“Quotidien” : lorsque l’ignorance est transformée en science

5 septembre 2005

Pour tenter de conter le succès dominical de l’éditorial de Jacques Tillier du “JIR”, “le Quotidien” a décidé de réaliser chaque samedi une page de “ladi-lafé”. Voilà donc ce qui ressort de la rumeur, de ce mal chronique que dénoncent les Réunionnais (1) , élevé au rang de chronique journalistique. Ce n’est pas un signe d’élévation du niveau intellectuel mais, plutôt un rabaissement.
La première chronique de samedi dernier en dit long sur ce que sera un des axes stratégiques de la rubrique : la critique de l’action du président de Région et du Parti communiste réunionnais - 2 espèces qu’une partie de la rédaction du “Quotidien” rejettent, - seront en ligne de mire.
Samedi donc, un article spécifique a été consacré à la réception à l’Hôtel de Région de la star indienne du Bollywood et du traitement qui lui a été consacré par “Témoignages”.
Citant toute une série d’artistes qui sont passés par La Réunion (Rokia Traoré, Toto la Monpassina, Césaria Evora, etc...) le “Quotidien” note une certaine contradiction chez “Témoignages” et le président de Région qui n’auraient pas salué ces chanteurs et chanteuses comme d’authentiques représentants d’une diversité culturelle défendue par les communistes et saluée par eux avec Shah Rukh Khan.

Tous les artistes cités par le “Quotidien” ont cette particularité d’avoir émergé sur la scène internationale après avoir été reconnus et encensés par la critique occidentale. Ces artistes participent du secteur dit de la “world music” que promeut l’Occident. Cela fait plus de 30 ans que la Cap-verdienne, Césaria Evora, est une idole dans son pays et en Afrique. Il a fallu attendre la fin des années 90 pour qu’elle soit reconnue sur le plan mondial. Ne parlons pas de ces chanteurs ou musiciens tenus “d’occidentaliser” leur musique pour être mieux diffusés.
Par contre, Shah Rukh Khan ne fait pas encore partie de ces artistes non-occidentaux admis dans le cercle de la “world music”. D’ailleurs, on notera que le cinéma indien - comme le cinéma africain - sont généralement peu présents dans les grands festivals de films occidentaux comme Cannes.
Ceci étant, il faut noter que c’est l’organisateur de la tournée de Shah Rukh Khan qui a demandé que l’artiste soit reçu à l’Hôtel de Région.

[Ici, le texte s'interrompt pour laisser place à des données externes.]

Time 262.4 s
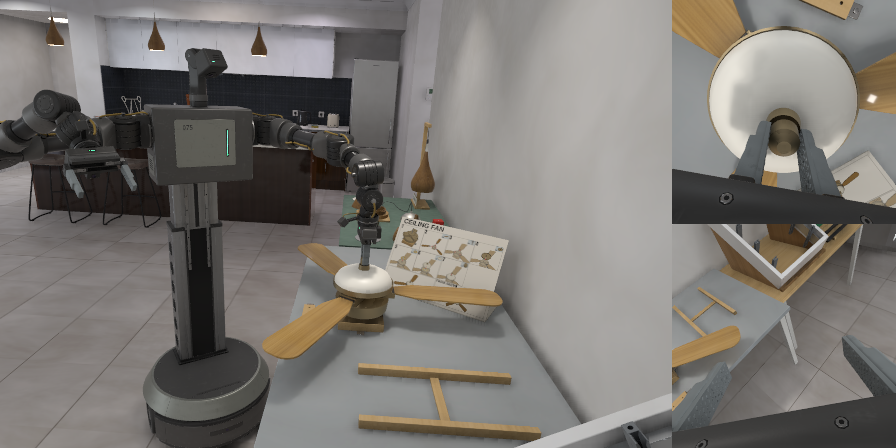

Il a fait la même demande auprès de la mairie de Saint-André et du Conseil général et a obtenu un refus.

Le jugement péremptoire et quasi-définitif du “Quotidien” sur l’attitude de “Témoignages” et des communistes vis-à-vis d’artistes étrangers en visite à La Réunion et de leurs musiques est entaché d’une grave insuffisance : il est marqué du sceau de l’ignorance.
À travers la fête de “Témoignages”, les communistes réunionnais n’ont pas attendu que le système porte certains musiciens et certaines musiques pour faire connaître et apprécier ici le raï avec Cheb Kader, la musique africaine avec Salif Keïta ou San Fan Thomas, la musique antillaise avec un groupe de musiciens résidant en France, le reggae avec Steel Pulse, la capoéra brésilienne, des artistes de Madagascar, sans compter le théâtre de rue. Ils l’ont fait à une époque difficile, où la majorité de ces artistes n’avait pas encore atteint la notoriété internationale. Il suffirait de relire les programmes des fêtes de “Témoignages” pour mesurer tout ce que ce journal a ouvert comme voies. “Le Quotidien”, lui, préfère surfer sur les vagues de la mondialisation et des choix imposés par les grands majors ou les “tourneurs” occidentaux. Lorsque, par exemple, le pakistanais Nusrath Fateth Lai Khan est venu en tournée à La Réunion, “Témoignages” a été le seul quotidien à signaler en ouverture de une la qualité exceptionnelle de l’événement.
L’article du “Quotidien” de ce samedi illustre une dérive : celle consistant à transformer son ignorance en science et à construire toute une analyse sur ce que l’on ignore.